How long before it shatters? she wondered.

The question wasn't about the ceiling.

She didn't dream of the Void that night.

Instead, she dreamed of a room with no walls. Just endless white, stretching in every direction. She stood in the center, completely alone.

In front of her was a mirror—tall, frameless, rising from the floor like a monolith.

She walked toward it.

Her reflection looked back at her. Same uniform. Same tired eyes. But something was wrong. The reflection wasn't moving exactly when she moved. It was slightly... delayed. Like an echo.
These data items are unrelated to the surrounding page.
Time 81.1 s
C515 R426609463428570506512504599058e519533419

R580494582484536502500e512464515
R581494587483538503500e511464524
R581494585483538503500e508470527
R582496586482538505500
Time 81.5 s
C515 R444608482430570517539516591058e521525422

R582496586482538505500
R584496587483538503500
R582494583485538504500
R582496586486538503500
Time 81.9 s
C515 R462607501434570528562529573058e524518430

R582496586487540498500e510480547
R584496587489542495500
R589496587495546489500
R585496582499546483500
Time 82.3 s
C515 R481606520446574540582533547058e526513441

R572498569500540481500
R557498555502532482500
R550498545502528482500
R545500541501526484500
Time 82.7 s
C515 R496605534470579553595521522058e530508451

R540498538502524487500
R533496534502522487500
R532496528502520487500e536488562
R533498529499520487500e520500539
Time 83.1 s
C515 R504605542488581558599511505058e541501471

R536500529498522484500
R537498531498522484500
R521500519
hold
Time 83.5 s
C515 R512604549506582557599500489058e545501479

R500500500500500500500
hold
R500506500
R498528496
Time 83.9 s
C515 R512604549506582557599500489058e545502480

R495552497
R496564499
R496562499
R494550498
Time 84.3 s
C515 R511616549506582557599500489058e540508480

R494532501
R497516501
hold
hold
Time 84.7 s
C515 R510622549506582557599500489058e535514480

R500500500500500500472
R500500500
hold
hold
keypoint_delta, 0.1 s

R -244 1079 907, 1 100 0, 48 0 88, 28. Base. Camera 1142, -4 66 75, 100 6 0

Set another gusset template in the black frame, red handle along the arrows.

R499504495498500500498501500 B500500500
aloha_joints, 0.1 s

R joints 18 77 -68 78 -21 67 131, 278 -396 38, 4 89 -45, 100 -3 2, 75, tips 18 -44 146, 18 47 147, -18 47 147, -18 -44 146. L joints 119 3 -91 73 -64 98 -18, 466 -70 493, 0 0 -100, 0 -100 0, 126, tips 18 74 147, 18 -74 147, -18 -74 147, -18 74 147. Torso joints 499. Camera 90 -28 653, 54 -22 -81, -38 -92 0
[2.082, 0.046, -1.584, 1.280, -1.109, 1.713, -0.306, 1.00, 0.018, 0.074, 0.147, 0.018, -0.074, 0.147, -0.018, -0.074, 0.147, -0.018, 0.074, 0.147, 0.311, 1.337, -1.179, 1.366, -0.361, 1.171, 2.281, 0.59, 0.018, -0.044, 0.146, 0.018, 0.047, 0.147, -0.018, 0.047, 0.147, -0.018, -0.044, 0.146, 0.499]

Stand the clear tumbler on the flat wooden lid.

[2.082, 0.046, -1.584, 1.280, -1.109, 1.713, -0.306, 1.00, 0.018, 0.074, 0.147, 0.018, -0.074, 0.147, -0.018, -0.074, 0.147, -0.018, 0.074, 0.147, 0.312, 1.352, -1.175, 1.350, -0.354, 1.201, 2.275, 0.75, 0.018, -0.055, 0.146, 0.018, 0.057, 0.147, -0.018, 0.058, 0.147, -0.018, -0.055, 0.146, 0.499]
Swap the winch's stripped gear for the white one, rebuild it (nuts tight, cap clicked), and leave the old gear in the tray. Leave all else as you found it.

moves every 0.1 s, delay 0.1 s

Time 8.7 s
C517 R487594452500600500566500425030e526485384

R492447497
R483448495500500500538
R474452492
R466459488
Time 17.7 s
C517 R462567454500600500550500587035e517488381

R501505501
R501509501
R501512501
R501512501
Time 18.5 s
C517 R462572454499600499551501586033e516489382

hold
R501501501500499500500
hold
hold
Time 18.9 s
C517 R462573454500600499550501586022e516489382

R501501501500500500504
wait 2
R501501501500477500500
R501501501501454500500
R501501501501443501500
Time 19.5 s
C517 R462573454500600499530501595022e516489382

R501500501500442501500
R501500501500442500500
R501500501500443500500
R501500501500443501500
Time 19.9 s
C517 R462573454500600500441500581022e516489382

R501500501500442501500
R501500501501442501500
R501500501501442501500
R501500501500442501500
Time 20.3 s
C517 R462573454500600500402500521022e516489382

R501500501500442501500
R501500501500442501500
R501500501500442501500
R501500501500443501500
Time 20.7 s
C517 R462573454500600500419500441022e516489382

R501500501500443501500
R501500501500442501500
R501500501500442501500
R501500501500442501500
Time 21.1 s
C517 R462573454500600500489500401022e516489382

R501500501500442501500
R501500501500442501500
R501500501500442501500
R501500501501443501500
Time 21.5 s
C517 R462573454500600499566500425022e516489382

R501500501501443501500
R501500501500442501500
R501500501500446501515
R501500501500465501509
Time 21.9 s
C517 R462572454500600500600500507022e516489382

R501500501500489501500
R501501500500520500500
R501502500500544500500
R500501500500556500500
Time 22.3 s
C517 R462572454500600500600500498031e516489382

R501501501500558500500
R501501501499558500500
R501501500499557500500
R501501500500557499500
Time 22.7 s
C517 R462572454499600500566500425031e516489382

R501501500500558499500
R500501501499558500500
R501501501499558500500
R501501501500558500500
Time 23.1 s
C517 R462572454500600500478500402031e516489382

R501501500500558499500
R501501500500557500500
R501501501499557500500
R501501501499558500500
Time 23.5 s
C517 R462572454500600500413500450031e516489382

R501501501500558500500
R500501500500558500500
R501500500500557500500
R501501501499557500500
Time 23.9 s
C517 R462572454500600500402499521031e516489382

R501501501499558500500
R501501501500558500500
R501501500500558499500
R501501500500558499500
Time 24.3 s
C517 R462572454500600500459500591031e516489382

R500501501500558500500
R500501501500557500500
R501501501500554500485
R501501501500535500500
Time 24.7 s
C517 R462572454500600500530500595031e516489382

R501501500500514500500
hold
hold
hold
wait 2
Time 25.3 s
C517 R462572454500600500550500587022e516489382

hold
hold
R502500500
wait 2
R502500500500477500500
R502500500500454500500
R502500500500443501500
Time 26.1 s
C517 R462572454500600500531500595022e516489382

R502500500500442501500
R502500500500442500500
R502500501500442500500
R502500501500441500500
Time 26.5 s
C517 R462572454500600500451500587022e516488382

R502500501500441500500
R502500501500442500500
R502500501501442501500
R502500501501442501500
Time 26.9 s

"Who are you?" Miko asked.

Her reflection smiled. It was a smile she had never worn—a smile full of sharp edges.

"You know who I am," it said. "You've always known."

Miko woke up blinking then stared at the ceiling.

The room was dark, the sky covered in dark clouds. The only light visible was from the street lights outside . And when she touched her face, her cheeks were wet with tears? or sweat?

She didn't know

The night streched and Miko laid awake on the bed staring at the ceiling unable to fall asleep. This has slowly become a part of her life, a part of who she was.